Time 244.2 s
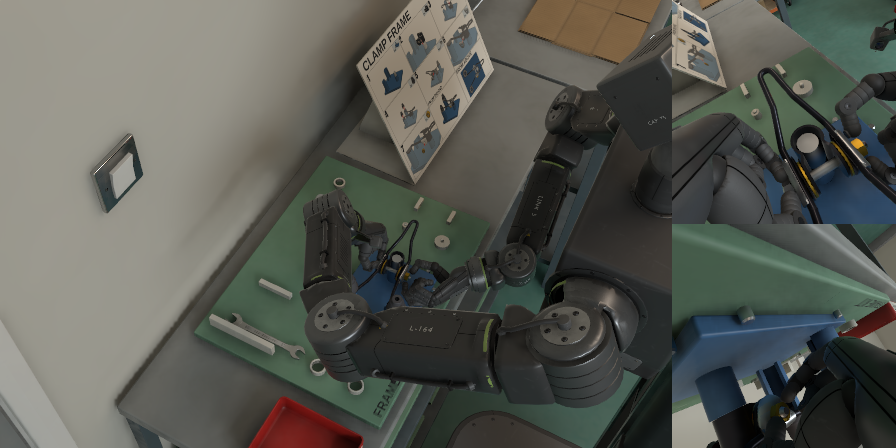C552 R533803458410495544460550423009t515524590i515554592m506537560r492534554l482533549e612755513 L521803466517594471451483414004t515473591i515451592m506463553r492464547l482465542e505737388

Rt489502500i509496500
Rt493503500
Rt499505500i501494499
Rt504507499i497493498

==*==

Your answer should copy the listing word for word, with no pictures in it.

Time 244.2 s
C552 R533803458410495544460550423009t515524590i515554592m506537560r492534554l482533549e612755513 L521803466517594471451483414004t515473591i515451592m506463553r492464547l482465542e505737388

Rt489502500i509496500
Rt493503500
Rt499505500i501494499
Rt504507499i497493498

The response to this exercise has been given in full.